← Back to posts

Context Folding on Edge LLMs: Fatigue Thresholds and Hierarchical Compression

A practical context-management design for long conversations on constrained hardware: estimate tokens, detect fatigue, and fold history through a 4-level hierarchy.

Case Snapshot

Situation

A local-first inference platform on RK3588 needed long-running chats and agent workflows without blowing context windows or degrading answer quality mid-thread.

Issue

As conversations grow, irrelevant middle context accumulates, token budgets get exceeded, and edge devices pay extra latency for input processing.

Solution

Implemented a context folding hierarchy (RAW → DETAILED → SUMMARY → CONCEPTS) with fatigue detection thresholds (85%/95%/98%) and fast character-based token estimation.

Used In

Used in RADXA AI Suite (edge inference + RAG + multi-agent orchestration).

Impact

Made long sessions predictable by compressing older context aggressively only when needed, while keeping fresh context at full fidelity for response quality.

Situation

On an edge device, you have two constraints at the same time:

  • The model has a hard context window.
  • The system has a hard RAM/latency budget.

If you stream-chat for long enough, you’ll eventually hit one of them unless you treat context as a managed resource.

The Core Idea: Fold, Don’t Just Slide

Instead of a simple sliding window, RADXA AI Suite documents a 4-level context hierarchy:

class ContextLevel(Enum):
    RAW = 0          # 100% - Recent messages, full fidelity
    DETAILED = 1     # 50%  - Older messages with key details
    SUMMARY = 2      # 25%  - Summarized content
    CONCEPTS = 3     # 10%  - Core concepts only

This gives you a structured way to keep what matters:

  • New messages stay verbatim (RAW).
  • Older history collapses to summaries and concepts when budgets tighten.

Fatigue Detection (When To Fold)

The suite uses explicit thresholds to decide when to compress or prune:

  • 0.85: warning zone
  • 0.95: force compression
  • 0.98: emergency prune

This avoids “hard crash” behavior at 100% context usage by acting early and predictably.

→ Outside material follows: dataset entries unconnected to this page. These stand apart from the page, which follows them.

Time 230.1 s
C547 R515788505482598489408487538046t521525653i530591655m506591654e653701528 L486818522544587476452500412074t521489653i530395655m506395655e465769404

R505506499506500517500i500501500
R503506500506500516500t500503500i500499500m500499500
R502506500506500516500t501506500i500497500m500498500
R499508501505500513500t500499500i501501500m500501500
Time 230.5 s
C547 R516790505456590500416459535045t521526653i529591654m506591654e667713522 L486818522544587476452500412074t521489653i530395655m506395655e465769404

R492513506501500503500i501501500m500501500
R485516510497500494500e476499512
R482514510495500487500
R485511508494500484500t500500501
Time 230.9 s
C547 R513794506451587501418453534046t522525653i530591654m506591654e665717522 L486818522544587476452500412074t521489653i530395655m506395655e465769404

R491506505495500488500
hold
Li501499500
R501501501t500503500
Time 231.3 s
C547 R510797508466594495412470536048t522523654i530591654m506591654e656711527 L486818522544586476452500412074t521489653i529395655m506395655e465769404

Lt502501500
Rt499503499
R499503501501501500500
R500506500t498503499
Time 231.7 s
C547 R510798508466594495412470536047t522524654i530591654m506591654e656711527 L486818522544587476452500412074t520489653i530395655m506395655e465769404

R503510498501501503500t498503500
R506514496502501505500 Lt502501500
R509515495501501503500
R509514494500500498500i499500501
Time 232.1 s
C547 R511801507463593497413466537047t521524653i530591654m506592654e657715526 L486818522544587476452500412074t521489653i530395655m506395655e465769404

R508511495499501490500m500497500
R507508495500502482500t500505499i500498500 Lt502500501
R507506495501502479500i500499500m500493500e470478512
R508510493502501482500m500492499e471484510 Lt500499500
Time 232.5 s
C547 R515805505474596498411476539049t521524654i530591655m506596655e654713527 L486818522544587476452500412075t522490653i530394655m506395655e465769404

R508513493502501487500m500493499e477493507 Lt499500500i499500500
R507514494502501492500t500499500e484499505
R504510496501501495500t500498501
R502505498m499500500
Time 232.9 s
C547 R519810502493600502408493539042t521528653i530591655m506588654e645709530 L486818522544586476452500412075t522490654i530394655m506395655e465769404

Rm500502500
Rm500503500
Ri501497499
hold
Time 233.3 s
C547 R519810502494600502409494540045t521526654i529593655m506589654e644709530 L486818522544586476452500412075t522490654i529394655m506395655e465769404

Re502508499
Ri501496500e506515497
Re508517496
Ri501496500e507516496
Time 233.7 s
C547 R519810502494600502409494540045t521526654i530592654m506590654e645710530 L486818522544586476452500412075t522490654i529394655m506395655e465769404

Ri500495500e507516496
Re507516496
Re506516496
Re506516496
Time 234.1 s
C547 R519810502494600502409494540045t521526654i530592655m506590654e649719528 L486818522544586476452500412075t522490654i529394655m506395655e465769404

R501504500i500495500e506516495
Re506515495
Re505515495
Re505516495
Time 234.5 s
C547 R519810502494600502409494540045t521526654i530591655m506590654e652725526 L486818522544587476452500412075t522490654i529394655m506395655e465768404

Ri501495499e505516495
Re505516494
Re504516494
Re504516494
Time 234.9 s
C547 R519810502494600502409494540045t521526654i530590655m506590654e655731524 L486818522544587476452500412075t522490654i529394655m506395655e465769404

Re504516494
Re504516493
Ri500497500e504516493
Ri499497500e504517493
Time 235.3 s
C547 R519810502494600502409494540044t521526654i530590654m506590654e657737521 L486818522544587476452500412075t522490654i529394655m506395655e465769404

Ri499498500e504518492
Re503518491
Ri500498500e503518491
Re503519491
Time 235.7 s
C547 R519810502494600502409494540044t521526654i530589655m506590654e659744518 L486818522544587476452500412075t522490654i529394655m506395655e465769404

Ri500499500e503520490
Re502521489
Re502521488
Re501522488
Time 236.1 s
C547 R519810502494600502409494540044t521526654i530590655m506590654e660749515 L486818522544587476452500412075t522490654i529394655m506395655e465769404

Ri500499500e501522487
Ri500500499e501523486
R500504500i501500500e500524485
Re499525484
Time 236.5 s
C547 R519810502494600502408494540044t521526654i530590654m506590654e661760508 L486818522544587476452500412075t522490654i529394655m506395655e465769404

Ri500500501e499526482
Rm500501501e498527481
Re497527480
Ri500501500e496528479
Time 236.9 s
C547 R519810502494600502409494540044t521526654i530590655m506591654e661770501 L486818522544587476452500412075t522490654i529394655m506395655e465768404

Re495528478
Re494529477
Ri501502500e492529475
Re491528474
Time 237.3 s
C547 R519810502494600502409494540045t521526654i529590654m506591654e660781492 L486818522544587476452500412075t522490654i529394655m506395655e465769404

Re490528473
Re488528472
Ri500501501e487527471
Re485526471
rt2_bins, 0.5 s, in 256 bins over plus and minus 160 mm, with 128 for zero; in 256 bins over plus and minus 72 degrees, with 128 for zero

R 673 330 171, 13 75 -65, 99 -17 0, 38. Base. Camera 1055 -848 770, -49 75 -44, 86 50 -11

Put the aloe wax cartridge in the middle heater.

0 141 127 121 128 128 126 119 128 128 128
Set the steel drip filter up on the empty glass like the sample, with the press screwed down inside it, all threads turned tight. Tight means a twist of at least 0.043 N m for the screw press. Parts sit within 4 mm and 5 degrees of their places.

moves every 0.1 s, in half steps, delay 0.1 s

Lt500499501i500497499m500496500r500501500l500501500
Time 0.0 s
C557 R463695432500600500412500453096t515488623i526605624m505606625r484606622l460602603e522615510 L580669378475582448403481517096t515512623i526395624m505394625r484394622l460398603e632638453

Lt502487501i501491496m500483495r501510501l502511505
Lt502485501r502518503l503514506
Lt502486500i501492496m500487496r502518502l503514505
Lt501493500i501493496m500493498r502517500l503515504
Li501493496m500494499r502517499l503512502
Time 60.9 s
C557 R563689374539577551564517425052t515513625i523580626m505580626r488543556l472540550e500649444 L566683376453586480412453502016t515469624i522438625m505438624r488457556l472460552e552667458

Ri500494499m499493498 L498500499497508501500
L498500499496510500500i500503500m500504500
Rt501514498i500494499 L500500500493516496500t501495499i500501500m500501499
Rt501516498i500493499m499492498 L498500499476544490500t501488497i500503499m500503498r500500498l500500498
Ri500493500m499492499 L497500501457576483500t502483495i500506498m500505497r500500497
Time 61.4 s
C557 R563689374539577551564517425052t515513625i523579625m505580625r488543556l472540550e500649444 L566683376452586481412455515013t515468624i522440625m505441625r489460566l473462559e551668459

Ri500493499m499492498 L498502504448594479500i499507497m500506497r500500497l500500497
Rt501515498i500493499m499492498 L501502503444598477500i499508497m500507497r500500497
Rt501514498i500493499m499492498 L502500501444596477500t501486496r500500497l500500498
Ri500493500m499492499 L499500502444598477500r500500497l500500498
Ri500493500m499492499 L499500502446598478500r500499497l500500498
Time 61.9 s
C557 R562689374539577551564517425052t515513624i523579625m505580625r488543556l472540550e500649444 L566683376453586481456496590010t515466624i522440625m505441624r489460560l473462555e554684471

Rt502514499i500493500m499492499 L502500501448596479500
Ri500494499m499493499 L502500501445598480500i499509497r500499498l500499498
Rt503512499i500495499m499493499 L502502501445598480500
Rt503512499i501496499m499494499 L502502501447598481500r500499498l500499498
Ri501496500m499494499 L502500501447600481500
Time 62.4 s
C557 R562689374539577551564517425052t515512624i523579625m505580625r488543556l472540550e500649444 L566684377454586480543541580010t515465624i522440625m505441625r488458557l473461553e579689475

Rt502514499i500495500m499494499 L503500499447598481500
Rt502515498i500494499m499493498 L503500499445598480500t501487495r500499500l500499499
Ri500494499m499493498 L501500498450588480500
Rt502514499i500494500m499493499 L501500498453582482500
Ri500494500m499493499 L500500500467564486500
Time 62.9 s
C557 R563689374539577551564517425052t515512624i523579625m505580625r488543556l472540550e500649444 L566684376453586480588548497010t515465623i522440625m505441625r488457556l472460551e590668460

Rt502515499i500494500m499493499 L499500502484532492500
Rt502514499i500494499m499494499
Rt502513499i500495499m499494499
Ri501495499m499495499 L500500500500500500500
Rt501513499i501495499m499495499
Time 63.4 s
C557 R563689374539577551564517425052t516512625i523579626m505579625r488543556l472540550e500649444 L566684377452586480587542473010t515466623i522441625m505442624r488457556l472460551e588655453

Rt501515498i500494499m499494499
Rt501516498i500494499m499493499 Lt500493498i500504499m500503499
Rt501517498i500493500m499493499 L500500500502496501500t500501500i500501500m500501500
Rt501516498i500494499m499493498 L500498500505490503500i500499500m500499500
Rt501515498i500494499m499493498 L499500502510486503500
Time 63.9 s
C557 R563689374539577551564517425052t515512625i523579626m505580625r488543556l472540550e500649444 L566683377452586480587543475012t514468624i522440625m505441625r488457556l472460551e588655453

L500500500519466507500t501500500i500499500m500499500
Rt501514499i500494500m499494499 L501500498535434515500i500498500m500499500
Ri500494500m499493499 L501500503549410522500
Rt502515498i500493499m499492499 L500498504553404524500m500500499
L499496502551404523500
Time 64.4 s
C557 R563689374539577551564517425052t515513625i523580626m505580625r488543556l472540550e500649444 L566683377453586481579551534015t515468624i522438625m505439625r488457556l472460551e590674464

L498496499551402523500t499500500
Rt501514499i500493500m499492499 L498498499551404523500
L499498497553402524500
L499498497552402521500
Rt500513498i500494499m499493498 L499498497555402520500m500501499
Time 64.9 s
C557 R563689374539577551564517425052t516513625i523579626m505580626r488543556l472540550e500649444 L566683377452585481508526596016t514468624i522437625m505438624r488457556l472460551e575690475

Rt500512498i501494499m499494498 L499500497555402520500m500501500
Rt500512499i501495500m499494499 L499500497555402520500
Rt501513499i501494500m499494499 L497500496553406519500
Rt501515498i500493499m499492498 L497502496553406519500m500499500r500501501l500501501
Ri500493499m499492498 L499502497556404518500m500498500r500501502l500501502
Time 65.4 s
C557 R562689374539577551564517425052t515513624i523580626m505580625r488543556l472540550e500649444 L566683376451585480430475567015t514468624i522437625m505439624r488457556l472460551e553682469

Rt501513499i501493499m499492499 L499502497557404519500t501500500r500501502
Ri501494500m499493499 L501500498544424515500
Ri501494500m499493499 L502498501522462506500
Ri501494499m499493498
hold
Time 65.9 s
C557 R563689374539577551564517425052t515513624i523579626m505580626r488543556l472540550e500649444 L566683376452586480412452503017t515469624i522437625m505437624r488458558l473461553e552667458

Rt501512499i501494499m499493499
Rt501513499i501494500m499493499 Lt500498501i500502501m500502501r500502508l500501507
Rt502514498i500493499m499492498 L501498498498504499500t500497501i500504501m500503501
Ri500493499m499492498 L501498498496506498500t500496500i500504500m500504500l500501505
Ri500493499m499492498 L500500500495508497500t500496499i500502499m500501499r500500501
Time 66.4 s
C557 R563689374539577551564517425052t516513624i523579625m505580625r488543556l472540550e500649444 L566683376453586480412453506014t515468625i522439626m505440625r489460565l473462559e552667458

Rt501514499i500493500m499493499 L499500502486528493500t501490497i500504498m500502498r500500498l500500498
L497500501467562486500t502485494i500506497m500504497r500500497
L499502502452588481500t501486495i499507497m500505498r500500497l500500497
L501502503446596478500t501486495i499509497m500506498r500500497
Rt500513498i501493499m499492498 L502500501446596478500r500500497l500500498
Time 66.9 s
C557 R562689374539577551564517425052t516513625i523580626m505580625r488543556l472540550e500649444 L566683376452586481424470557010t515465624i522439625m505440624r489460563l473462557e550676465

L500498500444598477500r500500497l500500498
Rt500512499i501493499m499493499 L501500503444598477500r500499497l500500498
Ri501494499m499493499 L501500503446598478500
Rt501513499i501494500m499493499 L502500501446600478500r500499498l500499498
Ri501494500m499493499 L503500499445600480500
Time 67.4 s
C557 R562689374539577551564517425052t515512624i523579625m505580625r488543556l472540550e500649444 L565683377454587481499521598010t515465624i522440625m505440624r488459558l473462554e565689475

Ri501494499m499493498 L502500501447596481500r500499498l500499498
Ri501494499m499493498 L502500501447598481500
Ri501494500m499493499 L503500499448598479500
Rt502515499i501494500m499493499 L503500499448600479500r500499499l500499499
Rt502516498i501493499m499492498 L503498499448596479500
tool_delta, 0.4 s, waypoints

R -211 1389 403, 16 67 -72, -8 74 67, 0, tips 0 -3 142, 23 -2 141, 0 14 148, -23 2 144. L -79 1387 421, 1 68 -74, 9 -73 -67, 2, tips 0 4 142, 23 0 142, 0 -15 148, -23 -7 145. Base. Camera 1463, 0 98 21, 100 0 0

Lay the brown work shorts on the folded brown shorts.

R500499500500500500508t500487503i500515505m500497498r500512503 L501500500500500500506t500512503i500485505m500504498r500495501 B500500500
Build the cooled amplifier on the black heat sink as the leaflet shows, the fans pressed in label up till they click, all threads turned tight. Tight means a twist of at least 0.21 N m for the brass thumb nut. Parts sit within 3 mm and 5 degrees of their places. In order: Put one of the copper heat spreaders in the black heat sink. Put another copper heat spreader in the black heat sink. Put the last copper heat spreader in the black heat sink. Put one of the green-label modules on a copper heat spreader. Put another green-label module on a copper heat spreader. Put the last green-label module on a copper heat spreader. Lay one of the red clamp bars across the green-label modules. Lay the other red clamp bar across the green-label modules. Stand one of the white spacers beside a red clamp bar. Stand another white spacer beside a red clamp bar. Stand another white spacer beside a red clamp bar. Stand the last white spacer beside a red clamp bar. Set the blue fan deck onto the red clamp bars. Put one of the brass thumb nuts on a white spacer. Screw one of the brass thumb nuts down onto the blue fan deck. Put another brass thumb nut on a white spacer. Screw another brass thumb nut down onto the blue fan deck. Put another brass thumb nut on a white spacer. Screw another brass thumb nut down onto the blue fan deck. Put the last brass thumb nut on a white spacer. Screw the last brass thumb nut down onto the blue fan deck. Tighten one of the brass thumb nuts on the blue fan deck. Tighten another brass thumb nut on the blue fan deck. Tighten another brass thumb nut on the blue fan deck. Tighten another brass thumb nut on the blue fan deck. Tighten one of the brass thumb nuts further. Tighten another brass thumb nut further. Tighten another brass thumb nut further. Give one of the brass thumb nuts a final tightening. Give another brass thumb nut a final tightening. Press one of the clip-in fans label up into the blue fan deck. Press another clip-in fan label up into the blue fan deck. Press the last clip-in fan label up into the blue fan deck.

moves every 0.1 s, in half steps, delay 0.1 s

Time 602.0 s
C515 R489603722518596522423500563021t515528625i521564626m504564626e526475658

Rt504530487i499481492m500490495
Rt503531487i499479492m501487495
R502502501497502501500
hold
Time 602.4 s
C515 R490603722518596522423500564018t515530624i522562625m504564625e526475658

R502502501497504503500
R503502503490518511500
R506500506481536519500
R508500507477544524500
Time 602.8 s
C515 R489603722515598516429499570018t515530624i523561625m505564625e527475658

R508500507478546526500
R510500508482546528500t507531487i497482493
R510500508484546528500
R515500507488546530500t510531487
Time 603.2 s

Token Estimation Without Tokenizers

To keep streaming UX responsive, the documented approach uses a character heuristic instead of running a tokenizer on every request:

  • English: ~4 chars/token
  • CJK: ~2 chars/token
  • Code: ~3.5 chars/token

It’s fast enough to run on every request and accurate enough to drive the folding decisions.

Why This Works

This design is explicitly aimed at the “lost in the middle” failure mode of long contexts:

  • Preserve the beginning/end of context where models tend to use information best.
  • Compress the middle first, rather than discarding it blindly.
  • Make the folding actions testable and observable (levels + thresholds) instead of ad-hoc.

Architecture Diagram

Context Folding on Edge LLMs: Fatigue Thresholds and Hierarchical Compression execution diagram

This diagram supports Context Folding on Edge LLMs: Fatigue Thresholds and Hierarchical Compression and highlights where controls, validation, and ownership boundaries sit in the workflow.

Post-Specific Engineering Lens

For this post, the primary objective is: Balance model quality with deterministic runtime constraints.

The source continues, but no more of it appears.